Russian warplanes bombed an 80-km (50 mile) wide river ice floe on Thursday in an attempt to unblock a build-up of meltwater which has forced thousands of people from flooded homes in eastern Siberia, the Emergencies Ministry said. But spokeswoman Marina Ryklina said the water level remained critically high around the town of Lensk. Helicopters were still evacuating residents and delivering vital supplies to remote settlements along the Lena river.
"Fighter planes have dropped another six bombs on the ice blockage, but the water level has not fallen," Ryklina said. "In Lensk the water is about five m (16 feet) above the critical level."
"They've got generators to keep the hospitals running and there have not been any casualties. But the situation is bad, it is worrying," she said.
Ryklina said thicker-than-normal ice had melted and surged down the Lena this week when a heatwave hit Siberia's Irkutsk region, upriver from Lensk. "But the real problem is that in the north the ice has not melted yet, and this meltwater had nowhere to go," she said.
Shoigu, who is in the Sakha region overseeing the operation, said planes were still trying to destroy a mass of ice reported by Russian media to be 80 km (50 miles) wide and several meters thick, and blocking the Lena about 75 km east of Lensk.

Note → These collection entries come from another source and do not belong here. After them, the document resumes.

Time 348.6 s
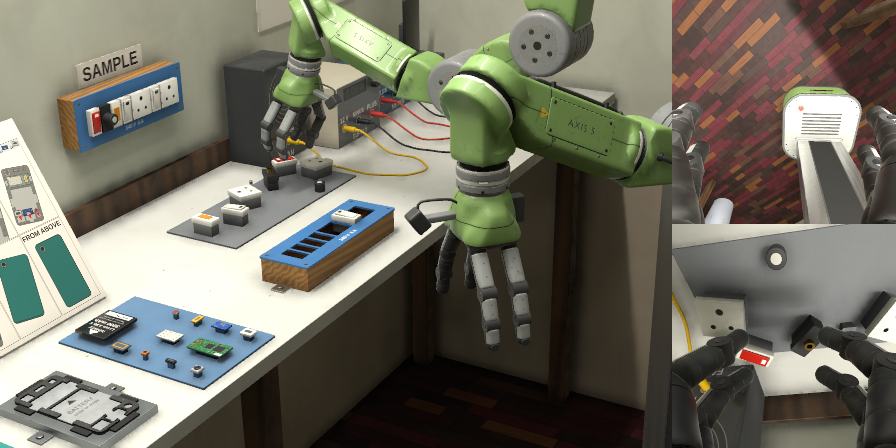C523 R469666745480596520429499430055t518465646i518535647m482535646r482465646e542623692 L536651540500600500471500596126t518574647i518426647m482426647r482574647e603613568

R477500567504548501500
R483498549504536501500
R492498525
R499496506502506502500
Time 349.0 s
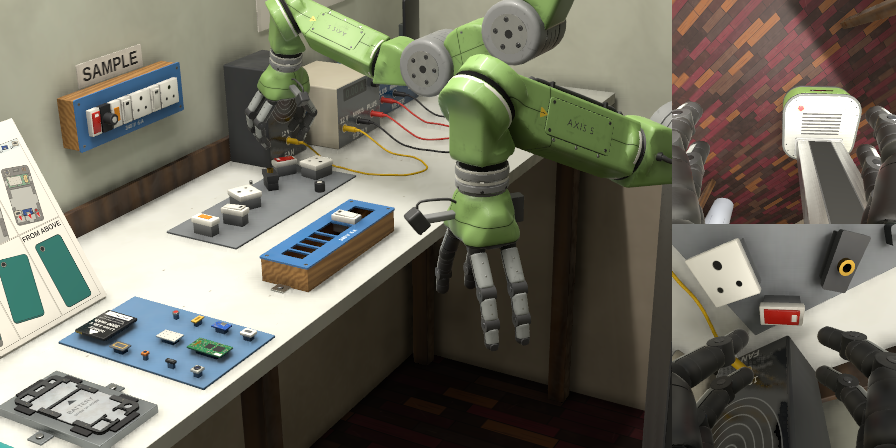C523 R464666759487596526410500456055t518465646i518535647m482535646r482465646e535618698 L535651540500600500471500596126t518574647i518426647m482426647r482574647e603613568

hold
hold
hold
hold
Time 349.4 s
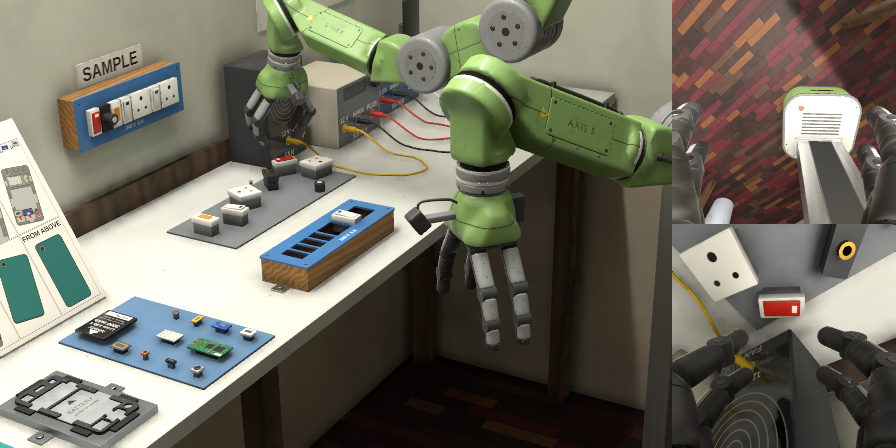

But Ryklina said the bombing was being limited in intensity because of fears that a too-rapid destruction of the ice floe could prompt flooding in Yakutsk, downriver from Lensk.
Lensk was flooded in 1998 by the thawing Lena, which flows from close to Mongolia through Siberia to the Arctic. Soviet state founder Vladimir Lenin, born Ulyanov, is said to have taken his revolutionary name from the river. - (Reuters)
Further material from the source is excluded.